Construct for annotating conditionally independent variables. Within a plate context manager, sample sites will be automatically broadcasted to the size of the plate. Additionally, a scale factor might be applied by certain inference algorithms if subsample_size is specified.

Note

This can be used to subsample minibatches of data:

with plate("data", len(data), subsample_size=100) as ind:
batch = data[ind]
assert len(batch) == 100

Parameters: name (str) – Name of the plate. size (int) – Size of the plate. subsample_size (int) – Optional argument denoting the size of the mini-batch. This can be used to apply a scaling factor by inference algorithms. e.g. when computing ELBO using a mini-batch. dim (int) – Optional argument to specify which dimension in the tensor is used as the plate dim. If None (default), the leftmost available dim is allocated.

## plate_stack¶

plate_stack(prefix, sizes, rightmost_dim=-1)[source]

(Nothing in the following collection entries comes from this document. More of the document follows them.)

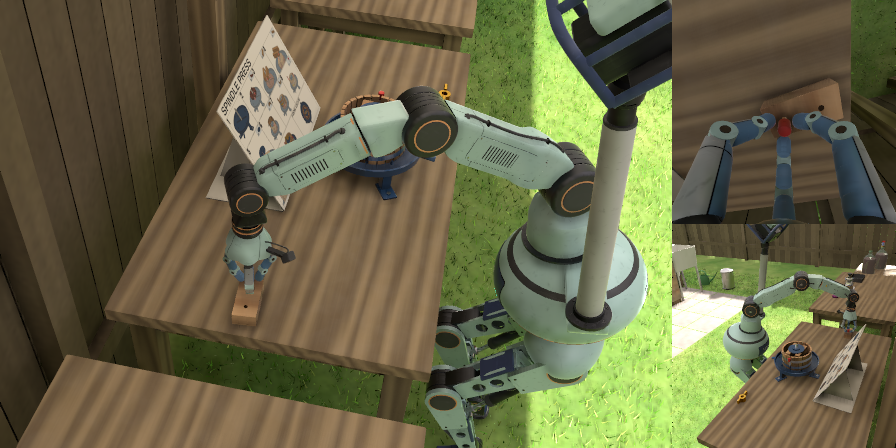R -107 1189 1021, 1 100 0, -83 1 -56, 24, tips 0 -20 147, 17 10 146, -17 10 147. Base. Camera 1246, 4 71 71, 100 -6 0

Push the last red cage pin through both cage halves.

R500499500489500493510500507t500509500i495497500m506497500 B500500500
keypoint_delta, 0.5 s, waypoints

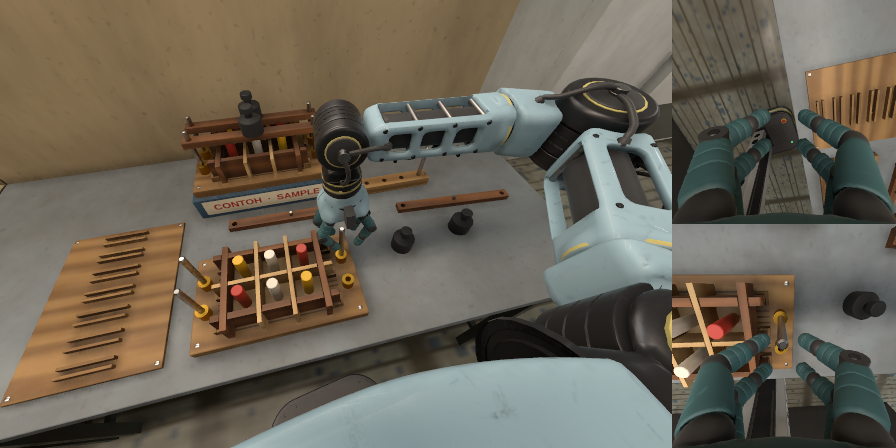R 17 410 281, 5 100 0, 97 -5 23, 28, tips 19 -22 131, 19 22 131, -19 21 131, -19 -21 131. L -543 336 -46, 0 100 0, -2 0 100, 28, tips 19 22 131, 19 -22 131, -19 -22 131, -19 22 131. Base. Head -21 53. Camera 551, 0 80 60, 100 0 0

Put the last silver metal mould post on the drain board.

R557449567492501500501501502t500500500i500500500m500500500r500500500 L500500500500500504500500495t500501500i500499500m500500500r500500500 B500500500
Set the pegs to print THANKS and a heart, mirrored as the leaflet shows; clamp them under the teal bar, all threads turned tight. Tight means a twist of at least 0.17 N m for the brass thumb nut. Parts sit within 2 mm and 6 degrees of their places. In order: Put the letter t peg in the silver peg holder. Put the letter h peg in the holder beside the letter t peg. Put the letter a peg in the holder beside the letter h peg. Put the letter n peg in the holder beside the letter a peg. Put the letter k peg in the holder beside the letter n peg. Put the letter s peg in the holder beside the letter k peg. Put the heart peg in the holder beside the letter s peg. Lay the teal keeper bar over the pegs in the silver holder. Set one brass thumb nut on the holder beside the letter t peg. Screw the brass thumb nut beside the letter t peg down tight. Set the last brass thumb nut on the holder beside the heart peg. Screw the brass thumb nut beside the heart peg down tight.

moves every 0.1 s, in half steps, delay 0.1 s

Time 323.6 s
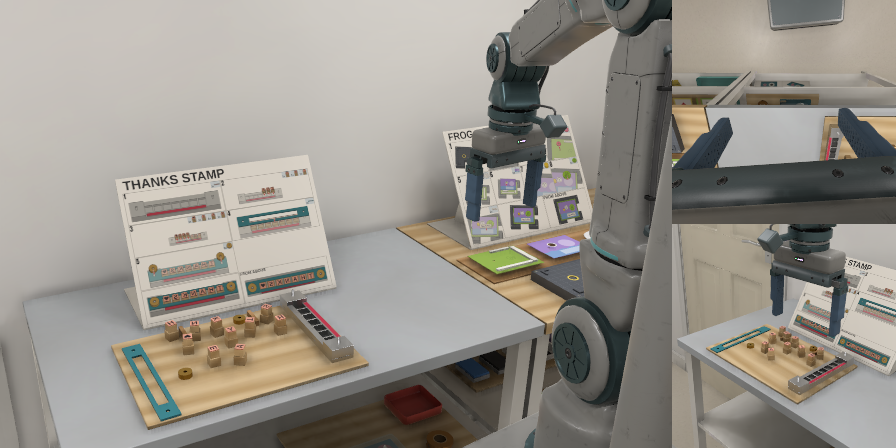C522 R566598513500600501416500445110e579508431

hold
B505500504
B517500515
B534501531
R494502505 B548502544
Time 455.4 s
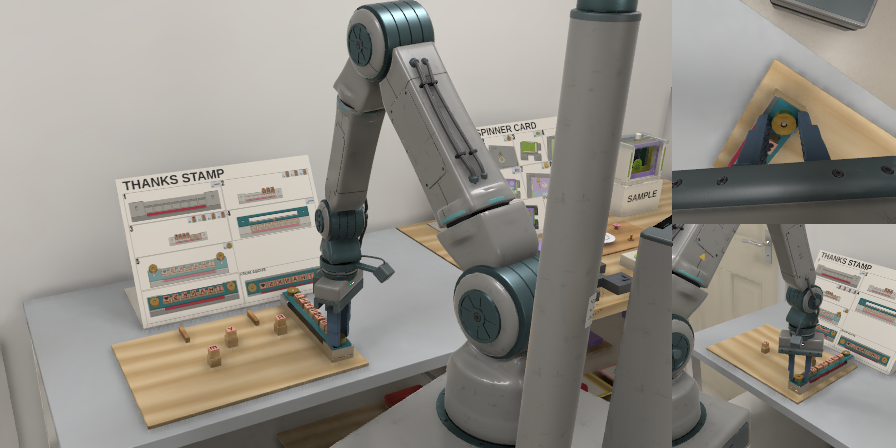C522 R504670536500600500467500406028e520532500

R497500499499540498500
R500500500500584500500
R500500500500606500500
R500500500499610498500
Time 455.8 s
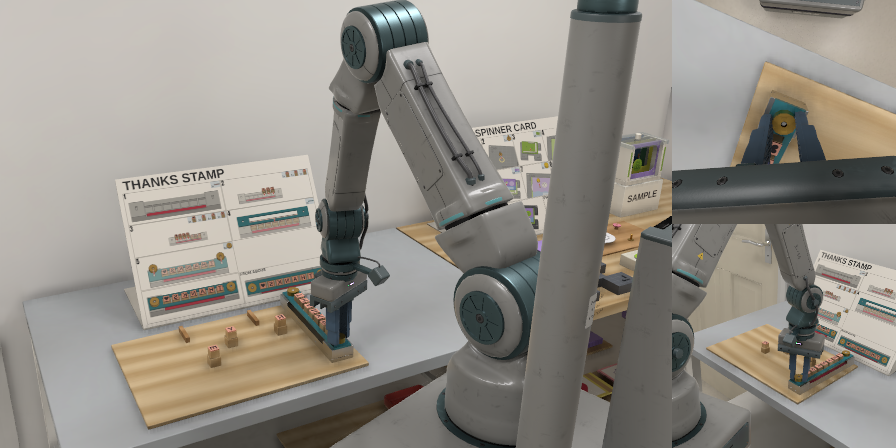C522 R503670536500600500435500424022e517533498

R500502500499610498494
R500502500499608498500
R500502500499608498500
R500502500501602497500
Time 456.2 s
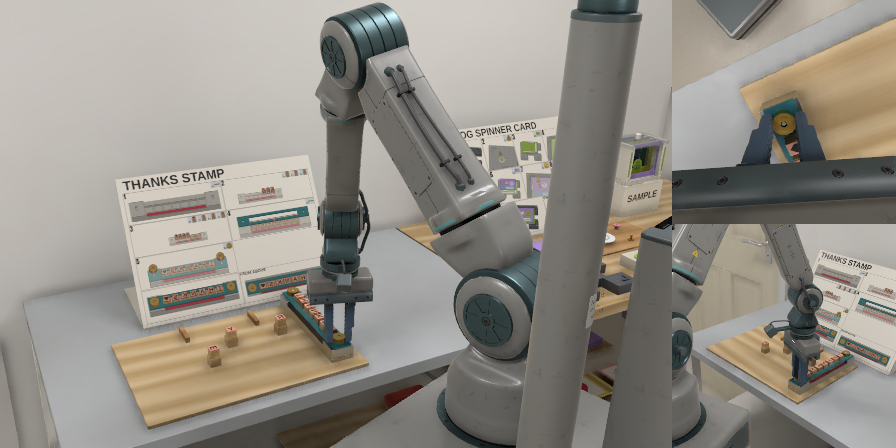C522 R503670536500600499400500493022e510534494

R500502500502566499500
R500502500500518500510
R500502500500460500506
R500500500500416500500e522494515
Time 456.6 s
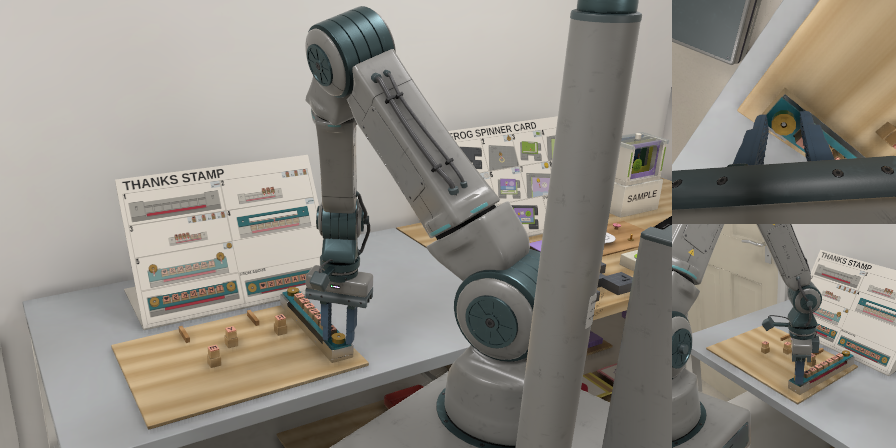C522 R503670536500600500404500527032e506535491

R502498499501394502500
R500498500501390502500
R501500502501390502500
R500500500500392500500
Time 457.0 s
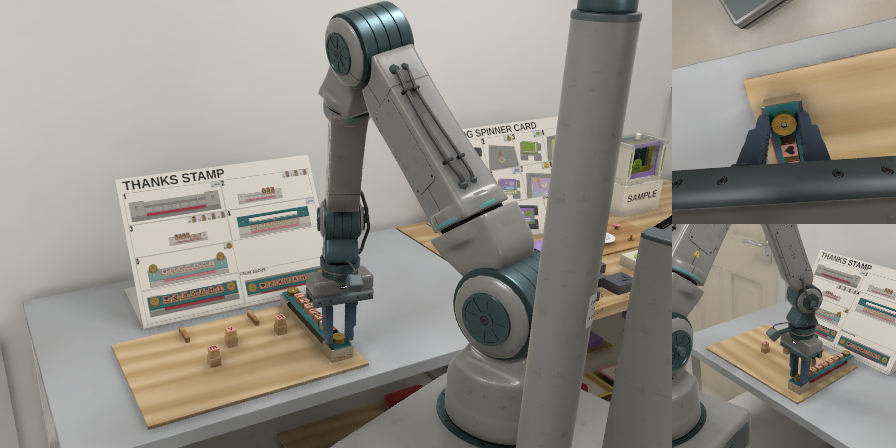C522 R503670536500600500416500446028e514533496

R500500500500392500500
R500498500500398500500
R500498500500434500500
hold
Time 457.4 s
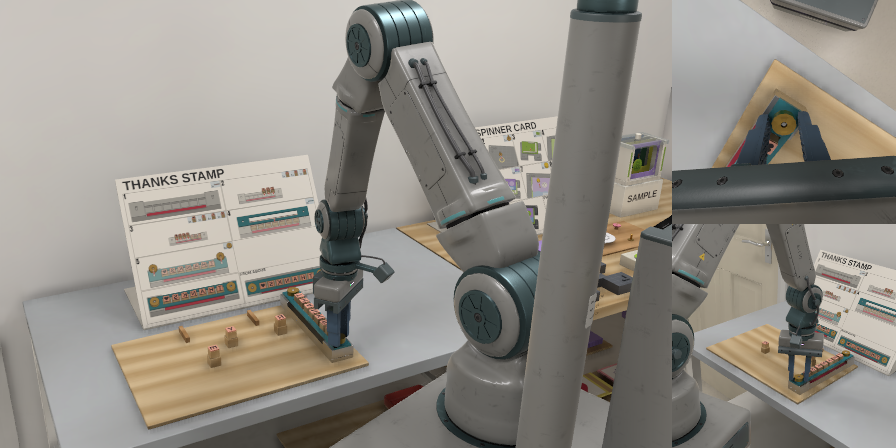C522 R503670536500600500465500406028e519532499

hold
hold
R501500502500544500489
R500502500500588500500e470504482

Create a contiguous stack of plate s with dimensions:

rightmost_dim - len(sizes), ..., rightmost_dim

Parameters: prefix (str) – Name prefix for plates. sizes (iterable) – An iterable of plate sizes. rightmost_dim (int) – The rightmost dim, counting from the right.

## subsample¶

subsample(data, event_dim)[source]

EXPERIMENTAL Subsampling statement to subsample data based on enclosing plate s.

This is typically called on arguments to model() when subsampling is performed automatically by plate s by passing subsample_size kwarg. For example the following are equivalent:

# Version 1. using indexing
def model(data):
with numpyro.plate("data", len(data), subsample_size=10, dim=-data.dim()) as ind:
data = data[ind]
# ...

# Version 2. using numpyro.subsample()
def model(data):
with numpyro.plate("data", len(data), subsample_size=10, dim=-data.dim()):
data = numpyro.subsample(data, event_dim=0)
# ...

Parameters: data (numpy.ndarray) – A tensor of batched data. event_dim (int) – The event dimension of the data tensor. Dimensions to the left are considered batch dimensions. A subsampled version of data ndarray

## deterministic¶

deterministic(name, value)[source]

Used to designate deterministic sites in the model. Note that most effect handlers will not operate on deterministic sites (except trace()), so deterministic sites should be side-effect free. The use case for deterministic nodes is to record any values in the model execution trace.

Parameters: name (str) – name of the deterministic site. value (numpy.ndarray) – deterministic value to record in the trace.

## factor¶

factor(name, log_factor)[source]

Factor statement to add arbitrary log probability factor to a probabilistic model.

Parameters: name (str) – Name of the trivial sample. log_factor (numpy.ndarray) – A possibly batched log probability factor.

## module¶

module(name, nn, input_shape=None)[source]

Declare a stax style neural network inside a model so that its parameters are registered for optimization via param() statements.

Parameters: name (str) – name of the module to be registered. nn (tuple) – a tuple of (init_fn, apply_fn) obtained by a stax constructor function. input_shape (tuple) – shape of the input taken by the neural network. a apply_fn with bound parameters that takes an array as an input and returns the neural network transformed output array.

## flax_module¶

flax_module(name, nn_module, *, input_shape=None)[source]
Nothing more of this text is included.